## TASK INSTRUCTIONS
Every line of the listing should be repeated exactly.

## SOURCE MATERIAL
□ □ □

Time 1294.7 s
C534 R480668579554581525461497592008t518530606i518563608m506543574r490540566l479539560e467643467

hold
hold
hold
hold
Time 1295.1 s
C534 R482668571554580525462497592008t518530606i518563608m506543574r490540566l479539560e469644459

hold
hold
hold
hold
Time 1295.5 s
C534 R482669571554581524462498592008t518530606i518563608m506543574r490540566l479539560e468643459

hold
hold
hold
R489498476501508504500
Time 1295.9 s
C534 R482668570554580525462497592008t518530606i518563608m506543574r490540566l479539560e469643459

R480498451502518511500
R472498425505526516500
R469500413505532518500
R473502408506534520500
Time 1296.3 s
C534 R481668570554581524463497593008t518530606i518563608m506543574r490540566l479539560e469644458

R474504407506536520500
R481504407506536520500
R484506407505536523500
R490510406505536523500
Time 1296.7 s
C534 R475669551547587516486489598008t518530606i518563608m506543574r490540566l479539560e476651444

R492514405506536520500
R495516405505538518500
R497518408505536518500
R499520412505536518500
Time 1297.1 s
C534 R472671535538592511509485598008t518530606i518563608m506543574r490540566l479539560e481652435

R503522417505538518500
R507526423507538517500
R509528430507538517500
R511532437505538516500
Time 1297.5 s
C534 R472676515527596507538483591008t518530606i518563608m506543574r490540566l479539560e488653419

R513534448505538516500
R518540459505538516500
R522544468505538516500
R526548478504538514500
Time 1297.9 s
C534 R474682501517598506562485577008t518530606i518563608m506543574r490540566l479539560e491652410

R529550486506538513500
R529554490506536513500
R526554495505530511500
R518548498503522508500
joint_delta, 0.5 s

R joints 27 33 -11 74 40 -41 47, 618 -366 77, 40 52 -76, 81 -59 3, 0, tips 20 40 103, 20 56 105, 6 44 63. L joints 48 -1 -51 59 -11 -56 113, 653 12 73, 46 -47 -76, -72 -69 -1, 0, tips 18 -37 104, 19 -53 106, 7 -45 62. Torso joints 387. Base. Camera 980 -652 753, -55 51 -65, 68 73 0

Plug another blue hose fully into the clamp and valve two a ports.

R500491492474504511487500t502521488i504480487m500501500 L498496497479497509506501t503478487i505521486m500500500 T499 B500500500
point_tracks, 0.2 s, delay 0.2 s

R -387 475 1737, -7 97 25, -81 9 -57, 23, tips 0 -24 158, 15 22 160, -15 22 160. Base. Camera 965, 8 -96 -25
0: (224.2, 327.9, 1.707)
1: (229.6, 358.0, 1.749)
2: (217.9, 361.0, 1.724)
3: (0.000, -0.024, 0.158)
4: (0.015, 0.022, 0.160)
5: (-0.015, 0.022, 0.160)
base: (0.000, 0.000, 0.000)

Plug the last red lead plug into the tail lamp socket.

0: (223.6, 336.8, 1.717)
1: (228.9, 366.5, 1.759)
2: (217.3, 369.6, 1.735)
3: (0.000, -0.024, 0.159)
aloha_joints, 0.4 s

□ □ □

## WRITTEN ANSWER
Time 1294.7 s
C534 R480668579554581525461497592008t518530606i518563608m506543574r490540566l479539560e467643467

hold
hold
hold
hold
Time 1295.1 s
C534 R482668571554580525462497592008t518530606i518563608m506543574r490540566l479539560e469644459

hold
hold
hold
hold
Time 1295.5 s
C534 R482669571554581524462498592008t518530606i518563608m506543574r490540566l479539560e468643459

hold
hold
hold
R489498476501508504500
Time 1295.9 s
C534 R482668570554580525462497592008t518530606i518563608m506543574r490540566l479539560e469643459

R480498451502518511500
R472498425505526516500
R469500413505532518500
R473502408506534520500
Time 1296.3 s
C534 R481668570554581524463497593008t518530606i518563608m506543574r490540566l479539560e469644458

R474504407506536520500
R481504407506536520500
R484506407505536523500
R490510406505536523500
Time 1296.7 s
C534 R475669551547587516486489598008t518530606i518563608m506543574r490540566l479539560e476651444

R492514405506536520500
R495516405505538518500
R497518408505536518500
R499520412505536518500
Time 1297.1 s
C534 R472671535538592511509485598008t518530606i518563608m506543574r490540566l479539560e481652435

R503522417505538518500
R507526423507538517500
R509528430507538517500
R511532437505538516500
Time 1297.5 s
C534 R472676515527596507538483591008t518530606i518563608m506543574r490540566l479539560e488653419

R513534448505538516500
R518540459505538516500
R522544468505538516500
R526548478504538514500
Time 1297.9 s
C534 R474682501517598506562485577008t518530606i518563608m506543574r490540566l479539560e491652410

R529550486506538513500
R529554490506536513500
R526554495505530511500
R518548498503522508500
joint_delta, 0.5 s

R joints 27 33 -11 74 40 -41 47, 618 -366 77, 40 52 -76, 81 -59 3, 0, tips 20 40 103, 20 56 105, 6 44 63. L joints 48 -1 -51 59 -11 -56 113, 653 12 73, 46 -47 -76, -72 -69 -1, 0, tips 18 -37 104, 19 -53 106, 7 -45 62. Torso joints 387. Base. Camera 980 -652 753, -55 51 -65, 68 73 0

Plug another blue hose fully into the clamp and valve two a ports.

R500491492474504511487500t502521488i504480487m500501500 L498496497479497509506501t503478487i505521486m500500500 T499 B500500500
point_tracks, 0.2 s, delay 0.2 s

R -387 475 1737, -7 97 25, -81 9 -57, 23, tips 0 -24 158, 15 22 160, -15 22 160. Base. Camera 965, 8 -96 -25
0: (224.2, 327.9, 1.707)
1: (229.6, 358.0, 1.749)
2: (217.9, 361.0, 1.724)
3: (0.000, -0.024, 0.158)
4: (0.015, 0.022, 0.160)
5: (-0.015, 0.022, 0.160)
base: (0.000, 0.000, 0.000)

Plug the last red lead plug into the tail lamp socket.

0: (223.6, 336.8, 1.717)
1: (228.9, 366.5, 1.759)
2: (217.3, 369.6, 1.735)
3: (0.000, -0.024, 0.159)
aloha_joints, 0.4 s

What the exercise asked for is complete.